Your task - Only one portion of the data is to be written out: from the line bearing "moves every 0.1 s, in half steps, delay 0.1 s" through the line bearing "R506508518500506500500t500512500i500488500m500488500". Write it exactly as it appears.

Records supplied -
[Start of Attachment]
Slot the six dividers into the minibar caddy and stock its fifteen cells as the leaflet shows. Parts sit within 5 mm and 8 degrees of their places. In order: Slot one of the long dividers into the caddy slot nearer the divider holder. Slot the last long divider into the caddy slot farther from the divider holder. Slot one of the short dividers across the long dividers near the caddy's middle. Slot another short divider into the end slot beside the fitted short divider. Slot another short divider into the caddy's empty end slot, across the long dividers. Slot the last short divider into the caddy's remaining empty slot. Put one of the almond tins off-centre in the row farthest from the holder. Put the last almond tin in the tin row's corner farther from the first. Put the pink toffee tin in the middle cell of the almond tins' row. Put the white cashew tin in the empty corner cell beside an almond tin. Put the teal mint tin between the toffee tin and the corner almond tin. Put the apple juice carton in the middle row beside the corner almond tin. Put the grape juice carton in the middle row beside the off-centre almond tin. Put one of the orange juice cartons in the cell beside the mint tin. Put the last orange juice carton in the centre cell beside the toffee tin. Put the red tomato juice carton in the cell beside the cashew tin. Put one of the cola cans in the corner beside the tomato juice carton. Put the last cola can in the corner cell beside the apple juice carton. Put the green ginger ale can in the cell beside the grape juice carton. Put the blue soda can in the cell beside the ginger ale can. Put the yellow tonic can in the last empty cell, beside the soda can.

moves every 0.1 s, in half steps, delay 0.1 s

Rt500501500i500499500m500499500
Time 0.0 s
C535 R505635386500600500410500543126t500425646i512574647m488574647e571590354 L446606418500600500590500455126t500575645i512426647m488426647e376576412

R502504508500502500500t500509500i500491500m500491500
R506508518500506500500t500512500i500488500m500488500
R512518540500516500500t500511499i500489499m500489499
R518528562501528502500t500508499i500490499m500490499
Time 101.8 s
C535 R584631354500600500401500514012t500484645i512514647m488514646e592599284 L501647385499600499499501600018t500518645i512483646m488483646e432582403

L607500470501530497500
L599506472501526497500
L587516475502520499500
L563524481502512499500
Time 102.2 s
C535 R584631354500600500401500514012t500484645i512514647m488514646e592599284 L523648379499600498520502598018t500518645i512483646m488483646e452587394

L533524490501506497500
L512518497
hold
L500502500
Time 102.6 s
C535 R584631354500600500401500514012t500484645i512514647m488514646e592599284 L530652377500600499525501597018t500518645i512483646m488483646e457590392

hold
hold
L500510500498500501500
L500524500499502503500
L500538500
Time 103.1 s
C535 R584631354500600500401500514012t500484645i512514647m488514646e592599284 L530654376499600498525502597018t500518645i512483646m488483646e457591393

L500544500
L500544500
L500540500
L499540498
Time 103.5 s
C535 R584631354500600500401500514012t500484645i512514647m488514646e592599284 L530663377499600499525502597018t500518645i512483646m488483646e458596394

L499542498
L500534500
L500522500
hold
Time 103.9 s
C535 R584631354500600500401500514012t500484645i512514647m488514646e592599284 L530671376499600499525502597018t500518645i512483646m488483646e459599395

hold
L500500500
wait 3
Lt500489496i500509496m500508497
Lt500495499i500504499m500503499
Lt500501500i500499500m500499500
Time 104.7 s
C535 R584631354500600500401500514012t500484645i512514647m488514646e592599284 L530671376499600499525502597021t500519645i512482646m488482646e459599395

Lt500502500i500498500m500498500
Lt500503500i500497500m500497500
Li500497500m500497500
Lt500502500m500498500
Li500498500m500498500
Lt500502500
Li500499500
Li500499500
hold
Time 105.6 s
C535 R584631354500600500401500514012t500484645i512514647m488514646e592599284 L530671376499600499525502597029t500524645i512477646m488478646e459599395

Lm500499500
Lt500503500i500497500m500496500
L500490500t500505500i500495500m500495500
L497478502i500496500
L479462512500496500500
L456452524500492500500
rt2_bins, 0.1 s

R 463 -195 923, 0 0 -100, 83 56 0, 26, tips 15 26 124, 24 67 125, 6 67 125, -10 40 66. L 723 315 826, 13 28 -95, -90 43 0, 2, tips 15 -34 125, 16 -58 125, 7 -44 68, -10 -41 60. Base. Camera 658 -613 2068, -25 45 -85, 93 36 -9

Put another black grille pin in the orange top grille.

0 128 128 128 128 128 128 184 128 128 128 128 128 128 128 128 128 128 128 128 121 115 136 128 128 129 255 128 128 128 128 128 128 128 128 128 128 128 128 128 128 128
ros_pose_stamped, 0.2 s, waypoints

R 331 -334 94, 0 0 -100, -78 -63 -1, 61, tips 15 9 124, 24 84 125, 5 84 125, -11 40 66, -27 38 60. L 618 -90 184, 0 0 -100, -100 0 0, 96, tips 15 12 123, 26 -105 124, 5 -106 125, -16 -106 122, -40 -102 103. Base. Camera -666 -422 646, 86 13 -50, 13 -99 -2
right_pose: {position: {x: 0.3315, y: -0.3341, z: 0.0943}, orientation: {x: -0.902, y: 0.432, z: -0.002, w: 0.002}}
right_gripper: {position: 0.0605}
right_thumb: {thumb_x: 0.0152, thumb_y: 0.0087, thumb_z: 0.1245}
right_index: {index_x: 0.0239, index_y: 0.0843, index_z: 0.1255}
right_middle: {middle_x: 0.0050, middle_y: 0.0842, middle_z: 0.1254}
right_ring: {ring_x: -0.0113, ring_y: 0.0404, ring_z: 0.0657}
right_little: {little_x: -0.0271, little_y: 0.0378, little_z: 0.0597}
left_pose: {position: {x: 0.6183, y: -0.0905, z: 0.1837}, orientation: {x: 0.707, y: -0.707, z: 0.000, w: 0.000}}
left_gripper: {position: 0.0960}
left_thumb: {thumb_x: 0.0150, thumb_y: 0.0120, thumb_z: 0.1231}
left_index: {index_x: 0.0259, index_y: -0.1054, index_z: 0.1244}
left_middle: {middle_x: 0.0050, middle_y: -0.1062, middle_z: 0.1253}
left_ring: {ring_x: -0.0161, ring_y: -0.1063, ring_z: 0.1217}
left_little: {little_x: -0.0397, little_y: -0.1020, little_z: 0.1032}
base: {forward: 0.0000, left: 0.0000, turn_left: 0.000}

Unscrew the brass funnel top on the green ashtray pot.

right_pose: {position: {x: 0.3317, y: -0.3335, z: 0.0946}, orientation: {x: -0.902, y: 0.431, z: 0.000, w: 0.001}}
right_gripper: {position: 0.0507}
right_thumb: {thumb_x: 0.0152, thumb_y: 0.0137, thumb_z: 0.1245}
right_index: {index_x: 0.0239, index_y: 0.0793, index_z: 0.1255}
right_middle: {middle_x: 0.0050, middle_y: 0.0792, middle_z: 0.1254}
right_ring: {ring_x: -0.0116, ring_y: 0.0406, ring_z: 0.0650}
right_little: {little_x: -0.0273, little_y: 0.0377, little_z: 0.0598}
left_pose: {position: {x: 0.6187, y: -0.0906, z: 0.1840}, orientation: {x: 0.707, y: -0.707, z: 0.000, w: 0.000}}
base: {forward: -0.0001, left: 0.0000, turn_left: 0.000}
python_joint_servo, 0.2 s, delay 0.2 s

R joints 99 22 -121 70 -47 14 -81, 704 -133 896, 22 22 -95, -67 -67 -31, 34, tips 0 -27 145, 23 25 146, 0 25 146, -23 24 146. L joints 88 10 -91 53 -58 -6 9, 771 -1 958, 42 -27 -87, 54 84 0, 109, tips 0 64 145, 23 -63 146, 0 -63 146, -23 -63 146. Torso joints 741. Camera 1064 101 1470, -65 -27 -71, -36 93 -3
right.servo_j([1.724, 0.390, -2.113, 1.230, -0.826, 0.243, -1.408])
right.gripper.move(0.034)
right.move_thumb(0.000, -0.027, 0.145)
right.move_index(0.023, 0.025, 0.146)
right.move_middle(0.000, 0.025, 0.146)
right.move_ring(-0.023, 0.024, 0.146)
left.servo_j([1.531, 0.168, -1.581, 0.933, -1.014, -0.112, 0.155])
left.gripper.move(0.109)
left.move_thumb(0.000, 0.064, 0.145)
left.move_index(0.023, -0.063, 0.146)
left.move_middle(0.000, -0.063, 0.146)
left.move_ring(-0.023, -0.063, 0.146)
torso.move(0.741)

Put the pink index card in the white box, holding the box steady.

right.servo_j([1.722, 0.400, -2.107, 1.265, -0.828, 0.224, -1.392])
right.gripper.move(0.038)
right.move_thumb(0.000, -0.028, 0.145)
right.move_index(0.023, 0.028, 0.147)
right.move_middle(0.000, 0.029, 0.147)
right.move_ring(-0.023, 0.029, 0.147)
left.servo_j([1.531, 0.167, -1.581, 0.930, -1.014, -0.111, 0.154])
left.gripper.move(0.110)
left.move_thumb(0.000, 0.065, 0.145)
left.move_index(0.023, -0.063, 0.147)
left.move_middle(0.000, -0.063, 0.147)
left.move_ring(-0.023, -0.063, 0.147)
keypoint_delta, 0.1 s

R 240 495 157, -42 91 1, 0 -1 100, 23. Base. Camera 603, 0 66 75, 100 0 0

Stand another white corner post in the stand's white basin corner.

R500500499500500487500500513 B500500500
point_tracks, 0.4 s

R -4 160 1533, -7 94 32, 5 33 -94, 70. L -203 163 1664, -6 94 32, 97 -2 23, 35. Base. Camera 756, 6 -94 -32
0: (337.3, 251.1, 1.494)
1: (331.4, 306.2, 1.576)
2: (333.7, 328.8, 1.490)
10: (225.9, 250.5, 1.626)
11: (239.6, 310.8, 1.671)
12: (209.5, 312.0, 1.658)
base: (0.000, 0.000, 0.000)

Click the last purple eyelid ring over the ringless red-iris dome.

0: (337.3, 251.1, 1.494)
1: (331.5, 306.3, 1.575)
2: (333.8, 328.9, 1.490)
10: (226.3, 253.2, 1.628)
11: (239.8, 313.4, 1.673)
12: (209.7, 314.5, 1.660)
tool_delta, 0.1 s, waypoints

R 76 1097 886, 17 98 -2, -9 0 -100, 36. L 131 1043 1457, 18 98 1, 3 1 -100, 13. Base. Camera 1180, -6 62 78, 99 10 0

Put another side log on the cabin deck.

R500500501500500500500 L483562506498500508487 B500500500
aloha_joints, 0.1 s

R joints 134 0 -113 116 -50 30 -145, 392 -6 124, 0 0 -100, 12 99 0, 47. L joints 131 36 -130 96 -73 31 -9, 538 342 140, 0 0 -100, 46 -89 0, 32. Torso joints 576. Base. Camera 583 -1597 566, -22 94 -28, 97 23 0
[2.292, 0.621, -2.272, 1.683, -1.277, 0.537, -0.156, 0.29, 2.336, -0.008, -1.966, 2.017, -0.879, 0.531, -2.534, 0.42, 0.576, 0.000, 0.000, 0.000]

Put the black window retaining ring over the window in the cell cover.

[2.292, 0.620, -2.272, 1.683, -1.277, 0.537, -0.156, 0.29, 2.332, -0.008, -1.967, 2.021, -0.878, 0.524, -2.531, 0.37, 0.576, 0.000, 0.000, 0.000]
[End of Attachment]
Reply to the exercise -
moves every 0.1 s, in half steps, delay 0.1 s

Rt500501500i500499500m500499500
Time 0.0 s
C535 R505635386500600500410500543126t500425646i512574647m488574647e571590354 L446606418500600500590500455126t500575645i512426647m488426647e376576412

R502504508500502500500t500509500i500491500m500491500
R506508518500506500500t500512500i500488500m500488500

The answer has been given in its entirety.